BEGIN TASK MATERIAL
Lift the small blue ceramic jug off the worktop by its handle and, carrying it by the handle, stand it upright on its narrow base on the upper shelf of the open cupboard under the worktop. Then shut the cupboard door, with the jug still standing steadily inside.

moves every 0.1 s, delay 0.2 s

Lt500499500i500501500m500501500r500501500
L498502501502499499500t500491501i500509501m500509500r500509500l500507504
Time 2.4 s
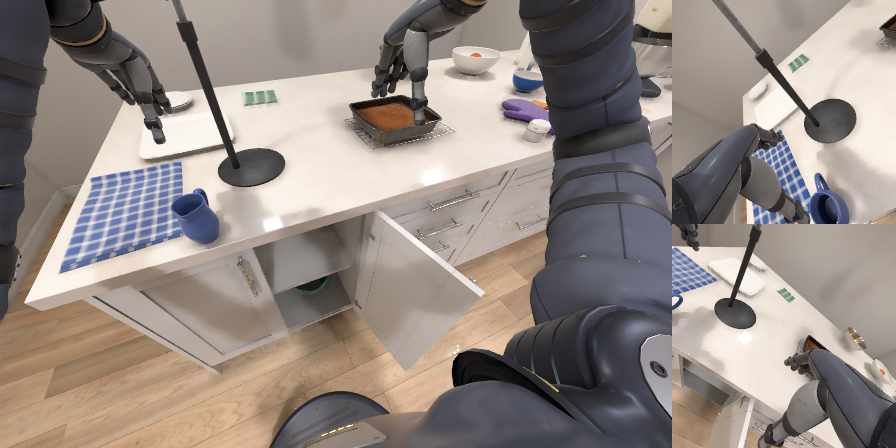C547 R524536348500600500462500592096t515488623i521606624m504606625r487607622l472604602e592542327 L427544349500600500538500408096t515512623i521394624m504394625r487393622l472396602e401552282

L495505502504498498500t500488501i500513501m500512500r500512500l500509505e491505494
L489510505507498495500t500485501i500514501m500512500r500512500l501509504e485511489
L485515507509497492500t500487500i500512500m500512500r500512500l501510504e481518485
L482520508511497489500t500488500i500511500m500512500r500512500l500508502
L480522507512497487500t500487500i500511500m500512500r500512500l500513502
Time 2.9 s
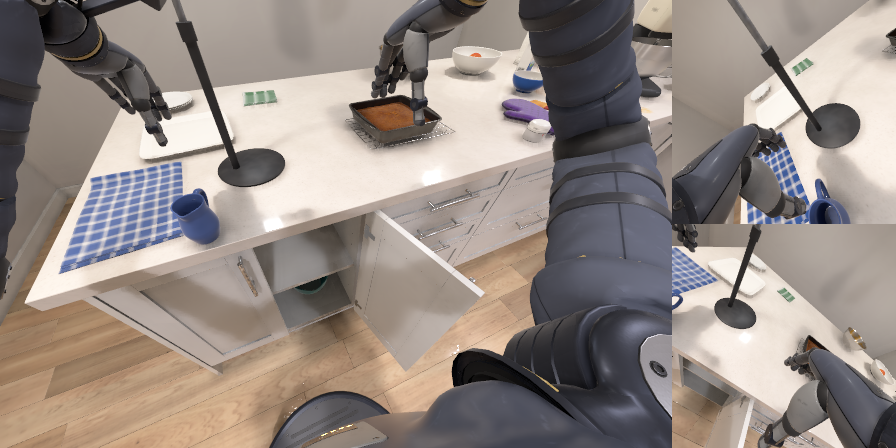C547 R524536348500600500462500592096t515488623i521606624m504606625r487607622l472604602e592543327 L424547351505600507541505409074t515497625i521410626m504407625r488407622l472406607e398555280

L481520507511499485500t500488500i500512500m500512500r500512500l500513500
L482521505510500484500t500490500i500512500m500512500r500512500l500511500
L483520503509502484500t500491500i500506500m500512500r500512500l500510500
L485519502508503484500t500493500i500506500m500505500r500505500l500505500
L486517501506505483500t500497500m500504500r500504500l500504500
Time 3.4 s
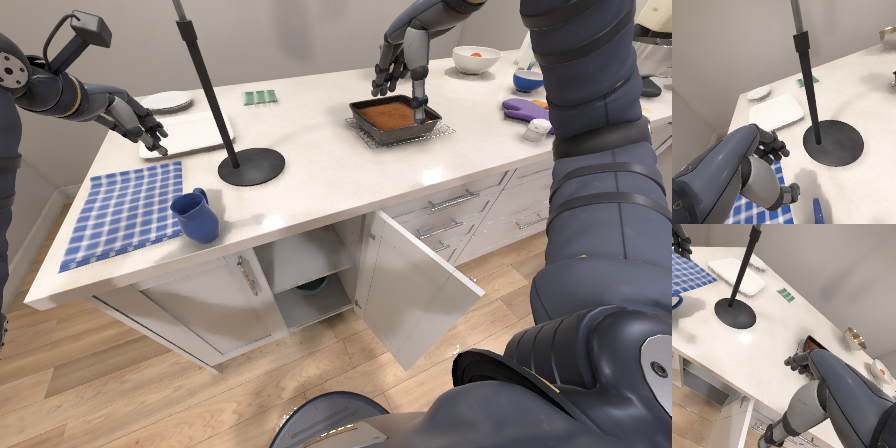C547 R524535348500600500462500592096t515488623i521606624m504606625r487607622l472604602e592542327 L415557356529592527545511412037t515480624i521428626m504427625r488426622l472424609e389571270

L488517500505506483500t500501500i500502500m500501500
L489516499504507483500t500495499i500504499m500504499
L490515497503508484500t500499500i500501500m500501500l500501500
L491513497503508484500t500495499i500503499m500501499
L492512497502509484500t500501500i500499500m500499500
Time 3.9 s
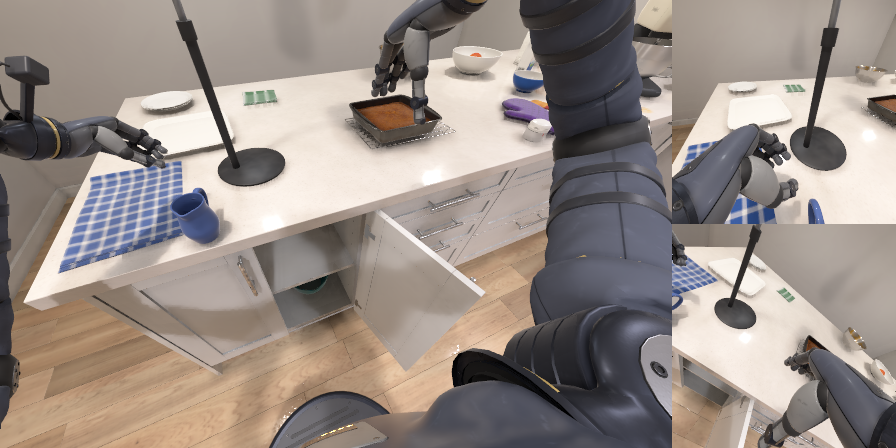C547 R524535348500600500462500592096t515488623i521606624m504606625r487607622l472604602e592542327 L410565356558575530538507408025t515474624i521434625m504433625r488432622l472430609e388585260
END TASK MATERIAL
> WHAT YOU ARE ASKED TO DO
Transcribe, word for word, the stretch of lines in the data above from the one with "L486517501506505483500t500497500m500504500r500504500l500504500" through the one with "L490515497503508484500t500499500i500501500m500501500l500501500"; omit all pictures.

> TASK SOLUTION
L486517501506505483500t500497500m500504500r500504500l500504500
Time 3.4 s
C547 R524535348500600500462500592096t515488623i521606624m504606625r487607622l472604602e592542327 L415557356529592527545511412037t515480624i521428626m504427625r488426622l472424609e389571270

L488517500505506483500t500501500i500502500m500501500
L489516499504507483500t500495499i500504499m500504499
L490515497503508484500t500499500i500501500m500501500l500501500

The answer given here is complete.